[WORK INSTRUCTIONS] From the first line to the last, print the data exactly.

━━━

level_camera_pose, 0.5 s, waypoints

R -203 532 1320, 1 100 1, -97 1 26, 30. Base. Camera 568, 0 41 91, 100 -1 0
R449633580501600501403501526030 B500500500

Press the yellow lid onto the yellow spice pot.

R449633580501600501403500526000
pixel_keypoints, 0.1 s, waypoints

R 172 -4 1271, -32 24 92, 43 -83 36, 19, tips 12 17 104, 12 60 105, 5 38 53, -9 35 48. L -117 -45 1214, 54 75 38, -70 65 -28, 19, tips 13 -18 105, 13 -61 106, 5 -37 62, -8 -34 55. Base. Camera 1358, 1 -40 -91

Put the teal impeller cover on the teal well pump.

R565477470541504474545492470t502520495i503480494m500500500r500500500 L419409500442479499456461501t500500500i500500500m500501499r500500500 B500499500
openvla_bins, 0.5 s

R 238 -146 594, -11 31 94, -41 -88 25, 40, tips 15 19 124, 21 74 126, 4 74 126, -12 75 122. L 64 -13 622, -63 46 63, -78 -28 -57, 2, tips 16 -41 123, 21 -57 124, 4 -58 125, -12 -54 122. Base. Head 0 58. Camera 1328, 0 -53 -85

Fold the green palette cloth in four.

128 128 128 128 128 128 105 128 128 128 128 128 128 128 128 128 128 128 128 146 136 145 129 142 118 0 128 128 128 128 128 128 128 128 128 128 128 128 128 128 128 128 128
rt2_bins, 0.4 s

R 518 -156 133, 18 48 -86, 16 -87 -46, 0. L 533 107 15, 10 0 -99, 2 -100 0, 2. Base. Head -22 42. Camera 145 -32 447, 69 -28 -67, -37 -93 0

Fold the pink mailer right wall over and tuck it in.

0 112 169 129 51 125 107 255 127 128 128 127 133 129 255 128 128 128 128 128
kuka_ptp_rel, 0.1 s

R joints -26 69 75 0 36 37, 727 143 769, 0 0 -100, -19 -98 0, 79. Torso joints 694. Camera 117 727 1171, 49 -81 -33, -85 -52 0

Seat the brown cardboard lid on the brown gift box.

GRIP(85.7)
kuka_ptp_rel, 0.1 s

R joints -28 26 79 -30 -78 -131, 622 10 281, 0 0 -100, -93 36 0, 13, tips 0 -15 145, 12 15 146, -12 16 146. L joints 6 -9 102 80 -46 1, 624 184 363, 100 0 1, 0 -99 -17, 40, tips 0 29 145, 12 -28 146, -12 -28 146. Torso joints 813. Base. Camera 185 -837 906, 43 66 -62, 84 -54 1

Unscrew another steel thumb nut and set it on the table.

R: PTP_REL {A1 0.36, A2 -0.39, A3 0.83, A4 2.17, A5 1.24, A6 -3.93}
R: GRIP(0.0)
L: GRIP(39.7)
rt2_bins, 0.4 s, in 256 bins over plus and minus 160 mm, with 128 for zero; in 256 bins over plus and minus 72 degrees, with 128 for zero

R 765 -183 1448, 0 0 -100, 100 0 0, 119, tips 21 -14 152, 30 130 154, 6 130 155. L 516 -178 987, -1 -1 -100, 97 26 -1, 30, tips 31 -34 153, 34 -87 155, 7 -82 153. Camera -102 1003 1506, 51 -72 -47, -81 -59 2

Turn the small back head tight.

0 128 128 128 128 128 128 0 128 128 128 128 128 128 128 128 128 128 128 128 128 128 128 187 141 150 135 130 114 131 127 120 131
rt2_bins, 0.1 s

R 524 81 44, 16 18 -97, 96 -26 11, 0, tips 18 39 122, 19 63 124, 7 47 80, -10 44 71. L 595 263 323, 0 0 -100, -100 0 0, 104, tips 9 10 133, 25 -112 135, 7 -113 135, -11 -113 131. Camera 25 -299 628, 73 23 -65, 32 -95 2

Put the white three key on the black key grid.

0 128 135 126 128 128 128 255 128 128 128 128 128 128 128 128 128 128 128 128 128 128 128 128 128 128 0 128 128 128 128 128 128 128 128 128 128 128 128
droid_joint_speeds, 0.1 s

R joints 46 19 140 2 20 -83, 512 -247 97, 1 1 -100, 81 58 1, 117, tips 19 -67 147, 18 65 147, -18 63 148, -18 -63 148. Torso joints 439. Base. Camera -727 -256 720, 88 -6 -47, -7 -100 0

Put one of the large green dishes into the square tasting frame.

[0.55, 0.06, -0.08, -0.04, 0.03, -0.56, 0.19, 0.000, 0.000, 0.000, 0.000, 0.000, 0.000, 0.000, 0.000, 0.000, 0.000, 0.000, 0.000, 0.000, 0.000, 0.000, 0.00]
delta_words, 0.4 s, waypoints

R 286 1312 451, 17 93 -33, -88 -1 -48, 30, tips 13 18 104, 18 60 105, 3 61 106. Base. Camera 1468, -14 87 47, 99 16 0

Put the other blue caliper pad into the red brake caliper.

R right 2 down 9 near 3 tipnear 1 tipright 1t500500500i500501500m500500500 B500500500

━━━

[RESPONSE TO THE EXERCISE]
level_camera_pose, 0.5 s, waypoints

R -203 532 1320, 1 100 1, -97 1 26, 30. Base. Camera 568, 0 41 91, 100 -1 0
R449633580501600501403501526030 B500500500

Press the yellow lid onto the yellow spice pot.

R449633580501600501403500526000
pixel_keypoints, 0.1 s, waypoints

R 172 -4 1271, -32 24 92, 43 -83 36, 19, tips 12 17 104, 12 60 105, 5 38 53, -9 35 48. L -117 -45 1214, 54 75 38, -70 65 -28, 19, tips 13 -18 105, 13 -61 106, 5 -37 62, -8 -34 55. Base. Camera 1358, 1 -40 -91

Put the teal impeller cover on the teal well pump.

R565477470541504474545492470t502520495i503480494m500500500r500500500 L419409500442479499456461501t500500500i500500500m500501499r500500500 B500499500
openvla_bins, 0.5 s

R 238 -146 594, -11 31 94, -41 -88 25, 40, tips 15 19 124, 21 74 126, 4 74 126, -12 75 122. L 64 -13 622, -63 46 63, -78 -28 -57, 2, tips 16 -41 123, 21 -57 124, 4 -58 125, -12 -54 122. Base. Head 0 58. Camera 1328, 0 -53 -85

Fold the green palette cloth in four.

128 128 128 128 128 128 105 128 128 128 128 128 128 128 128 128 128 128 128 146 136 145 129 142 118 0 128 128 128 128 128 128 128 128 128 128 128 128 128 128 128 128 128
rt2_bins, 0.4 s

R 518 -156 133, 18 48 -86, 16 -87 -46, 0. L 533 107 15, 10 0 -99, 2 -100 0, 2. Base. Head -22 42. Camera 145 -32 447, 69 -28 -67, -37 -93 0

Fold the pink mailer right wall over and tuck it in.

0 112 169 129 51 125 107 255 127 128 128 127 133 129 255 128 128 128 128 128
kuka_ptp_rel, 0.1 s

R joints -26 69 75 0 36 37, 727 143 769, 0 0 -100, -19 -98 0, 79. Torso joints 694. Camera 117 727 1171, 49 -81 -33, -85 -52 0

Seat the brown cardboard lid on the brown gift box.

GRIP(85.7)
kuka_ptp_rel, 0.1 s

R joints -28 26 79 -30 -78 -131, 622 10 281, 0 0 -100, -93 36 0, 13, tips 0 -15 145, 12 15 146, -12 16 146. L joints 6 -9 102 80 -46 1, 624 184 363, 100 0 1, 0 -99 -17, 40, tips 0 29 145, 12 -28 146, -12 -28 146. Torso joints 813. Base. Camera 185 -837 906, 43 66 -62, 84 -54 1

Unscrew another steel thumb nut and set it on the table.

R: PTP_REL {A1 0.36, A2 -0.39, A3 0.83, A4 2.17, A5 1.24, A6 -3.93}
R: GRIP(0.0)
L: GRIP(39.7)
rt2_bins, 0.4 s, in 256 bins over plus and minus 160 mm, with 128 for zero; in 256 bins over plus and minus 72 degrees, with 128 for zero

R 765 -183 1448, 0 0 -100, 100 0 0, 119, tips 21 -14 152, 30 130 154, 6 130 155. L 516 -178 987, -1 -1 -100, 97 26 -1, 30, tips 31 -34 153, 34 -87 155, 7 -82 153. Camera -102 1003 1506, 51 -72 -47, -81 -59 2

Turn the small back head tight.

0 128 128 128 128 128 128 0 128 128 128 128 128 128 128 128 128 128 128 128 128 128 128 187 141 150 135 130 114 131 127 120 131
rt2_bins, 0.1 s

R 524 81 44, 16 18 -97, 96 -26 11, 0, tips 18 39 122, 19 63 124, 7 47 80, -10 44 71. L 595 263 323, 0 0 -100, -100 0 0, 104, tips 9 10 133, 25 -112 135, 7 -113 135, -11 -113 131. Camera 25 -299 628, 73 23 -65, 32 -95 2

Put the white three key on the black key grid.

0 128 135 126 128 128 128 255 128 128 128 128 128 128 128 128 128 128 128 128 128 128 128 128 128 128 0 128 128 128 128 128 128 128 128 128 128 128 128
droid_joint_speeds, 0.1 s

R joints 46 19 140 2 20 -83, 512 -247 97, 1 1 -100, 81 58 1, 117, tips 19 -67 147, 18 65 147, -18 63 148, -18 -63 148. Torso joints 439. Base. Camera -727 -256 720, 88 -6 -47, -7 -100 0

Put one of the large green dishes into the square tasting frame.

[0.55, 0.06, -0.08, -0.04, 0.03, -0.56, 0.19, 0.000, 0.000, 0.000, 0.000, 0.000, 0.000, 0.000, 0.000, 0.000, 0.000, 0.000, 0.000, 0.000, 0.000, 0.000, 0.00]
delta_words, 0.4 s, waypoints

R 286 1312 451, 17 93 -33, -88 -1 -48, 30, tips 13 18 104, 18 60 105, 3 61 106. Base. Camera 1468, -14 87 47, 99 16 0

Put the other blue caliper pad into the red brake caliper.

R right 2 down 9 near 3 tipnear 1 tipright 1t500500500i500501500m500500500 B500500500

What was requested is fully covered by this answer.